И ушел, предоставив ее заботам слуг. Кат была крепким созданием, и силы ее быстро восстанавливались. На лицо вернулся румянец, и с каждой неделей графиня становилась глаже и пухлее. Она либо отдыхала, либо играла с детьми. Только Бесс, уже достаточно взрослая, понимала, что ребенок, которого мать носила в себе, был не от ее отца. Но Бесс не хотела больше с ней воевать и решила помириться, попросив стать крестной ребенка. Довольная Катриона согласилась.

Мэг же помалкивала, не желая выбирать между упрямцем сыном и столь же своенравной невесткой. Оба были такие гордые! В конце концов вдова и вовсе укатила к своему младшему сыну и его жене на неопределенное время.

Граф Гленкерк оставался с супругой холоден, хотя и вежлив. Катриона отвечала тем же. Они были связаны не только церковью, но и королевским приказом. Положение казалось невыносимым.

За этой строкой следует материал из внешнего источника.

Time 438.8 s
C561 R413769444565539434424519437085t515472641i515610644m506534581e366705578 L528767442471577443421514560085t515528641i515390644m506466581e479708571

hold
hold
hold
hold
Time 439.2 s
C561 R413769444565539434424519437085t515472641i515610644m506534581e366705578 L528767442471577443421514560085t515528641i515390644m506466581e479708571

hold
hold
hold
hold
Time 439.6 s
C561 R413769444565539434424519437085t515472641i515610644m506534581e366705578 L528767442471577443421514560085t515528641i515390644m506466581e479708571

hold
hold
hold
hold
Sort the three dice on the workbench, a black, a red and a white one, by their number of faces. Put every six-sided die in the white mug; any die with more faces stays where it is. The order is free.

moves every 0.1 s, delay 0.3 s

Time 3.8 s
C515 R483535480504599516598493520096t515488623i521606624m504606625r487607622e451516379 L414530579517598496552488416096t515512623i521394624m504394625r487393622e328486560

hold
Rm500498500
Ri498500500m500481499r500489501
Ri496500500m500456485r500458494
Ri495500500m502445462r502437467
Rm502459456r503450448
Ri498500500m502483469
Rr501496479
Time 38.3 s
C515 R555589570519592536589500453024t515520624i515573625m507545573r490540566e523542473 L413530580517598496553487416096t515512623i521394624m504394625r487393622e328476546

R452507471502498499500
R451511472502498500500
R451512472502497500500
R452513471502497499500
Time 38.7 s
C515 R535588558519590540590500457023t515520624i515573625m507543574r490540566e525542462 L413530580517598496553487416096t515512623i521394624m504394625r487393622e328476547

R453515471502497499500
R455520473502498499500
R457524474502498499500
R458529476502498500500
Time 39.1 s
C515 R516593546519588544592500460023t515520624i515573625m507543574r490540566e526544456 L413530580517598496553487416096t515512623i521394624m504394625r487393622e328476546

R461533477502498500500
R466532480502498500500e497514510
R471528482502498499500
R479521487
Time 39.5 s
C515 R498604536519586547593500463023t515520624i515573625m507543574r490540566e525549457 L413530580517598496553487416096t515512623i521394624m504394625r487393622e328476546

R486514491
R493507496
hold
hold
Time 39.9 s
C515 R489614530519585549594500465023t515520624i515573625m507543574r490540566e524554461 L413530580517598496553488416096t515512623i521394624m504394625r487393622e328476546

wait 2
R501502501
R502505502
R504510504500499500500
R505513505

В середине августа 1595 года графиня Гленкерк разрешилась от бремени своим девятым ребенком, дочерью. На следующий день Кат сидела в постели, принимая семью.

Граф Гленкерк навестил жену только вечером.

Она уже отчаялась его сегодня увидеть и, оставаясь одна, кормила дочь. Патрик встал в дверях, наблюдая за женой, и на миг его лицо смягчилось. Затем Кат подняла глаза, и их взгляды встретились.

— Можно мне войти, Кат?

Она кивнула. Придвинув стул к постели, граф сел и стал смотреть, как ребенок жадно сосет пышную грудь. Вскоре девочка уснула, и, прежде чем Катриона смогла остановить мужа, Гленкерк забрал у нее ребенка. Он уложил малышку у себя на изгибе руки и стал рассматривать. Дочь Ботвелла была розовато-белой, с маленьким личиком-сердечком и влажными золотисто-каштановыми кудрями. На ее щеках лежали полумесяцем густые темные ресницы. Патрик видел на своем веку достаточно младенцев, чтобы понять, что эта будет большой красавицей.

— Какое ты ей дашь имя? — спросил он.

— Я об этом еще не думала, — ответила Кат.

— Вероятно, это будет последний наш ребенок, и я бы хотел назвать его сам, — сказал Гленкерк. У Катрионы глаза раскрылись от изумления.